Speaking of starters, the Saigon crab and avocado wrap ($10) should come with a warning: Eat at your own risk (and with great difficulty). The three rolls are presented with chopsticks, suggesting you should put them in your mouth whole, like sushi, but they’re too big for that. (Trust me, I tried, and what happened was not pretty.) The next one, cut in half with a knife, fell to pieces. The pretty dish is a nice idea, but somebody seems to have forgotten the mechanics of its consumption.
A grilled Kurobuta pork chop entree ($21) was also disappointing. The meat, from American-raised heritage breed hogs,
was marbled, tender and juicy. But the Latin accent that should have come from chipotle jam was overwhelmed by a mound of exceedingly ordinary mashed potatoes (oddly not mentioned in the description of the dish).
The accompanying cornmeal madeleine, a variation on the cookie of Proustian renown, was dry and crumbly.
But compare this to the black cod tagine — perfectly executed and one of the best things I ate here. In this version of the aromatic stew, the flavors of fava beans, potatoes, tomatoes and Moroccan olives come together, yet each retains its own textural identity ($25). The seared duck breast is also terrific. It’s given a complex, pungent sauce fortified with vadouvan, a currylike French spice blend that includes fenugreek, cumin and mustard seed.
Of all the desserts I sampled — the typical fine-dining lineup of crème brûlée, fruit tart and mousse given an international twist — none could top the trifecta called A Trip to Mexico ($9). The sweet spread consisted of a demitasse of thick-as-pudding hot chocolate with a candy cane-shaped churro (fried dough), a piece of tequila-infused tres leches cake, and mini corn pie topped with rompope ice cream. Let’s just say I was transported.
But I was also annoyed that I had to go online to discover that rompope — the menu gives no clue — is eggnog liqueur. Does Bruell think everyone will know this? Does he care?
When it’s good at Table 45, it’s very, very good. When it’s bad, it’s rubbery fritto misto (batter-coated fried vegetables) without even a hint of the promised crispness ($7), a lukewarm after-dinner café latte cocktail and servers who ignore dirty plates and used silver, leaving them on the table even after delivering the next course.

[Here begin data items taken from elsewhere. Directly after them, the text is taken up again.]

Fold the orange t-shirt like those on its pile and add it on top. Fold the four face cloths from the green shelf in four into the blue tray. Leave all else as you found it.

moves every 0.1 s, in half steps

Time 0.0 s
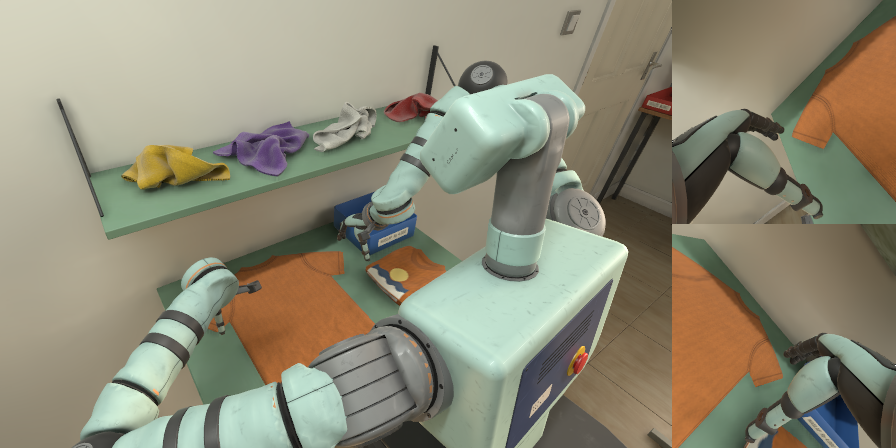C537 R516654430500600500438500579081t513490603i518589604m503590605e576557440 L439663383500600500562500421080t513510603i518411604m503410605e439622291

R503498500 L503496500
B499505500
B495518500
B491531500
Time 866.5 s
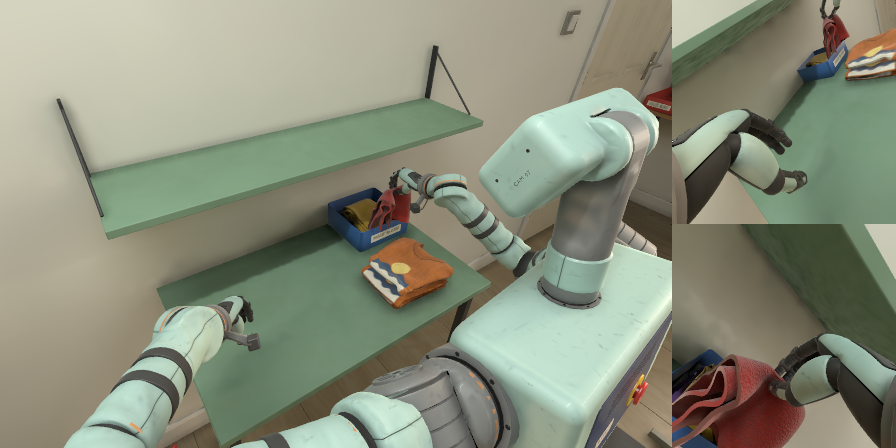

The interior design is ultramodern and dramatic, different from anything else in town. Lighting produces the only variations of hue in the large, white-walled room. Some might call it minimalist. Depending on your mood and personal preferences, you’ll find it stark or serene, bare or uncluttered, elegant or austere.
The architect, Bill Blunden, calls it essentialism, an approach that eliminates fussy and unnecessary details and emphasizes functionality. He and Bruell are clearly making a statement, but I can’t figure out just what it is they’re saying.
A few enclosed areas in the dining room provide islands of privacy as does a “silo” of frosted glass floating in the middle of the lounge, while discrete sections offer different kinds of seating options.
In the kitchen, a chef’s table, seating up to eight and available only by reservation, provides a close-up look at the stove action with an audio track courtesy of miked cooks. It erases the boundary that usually separates the public from the pros. And that seems especially fitting for a restaurant where the culinary vision is global, with no borders for the gastronomic adventurer.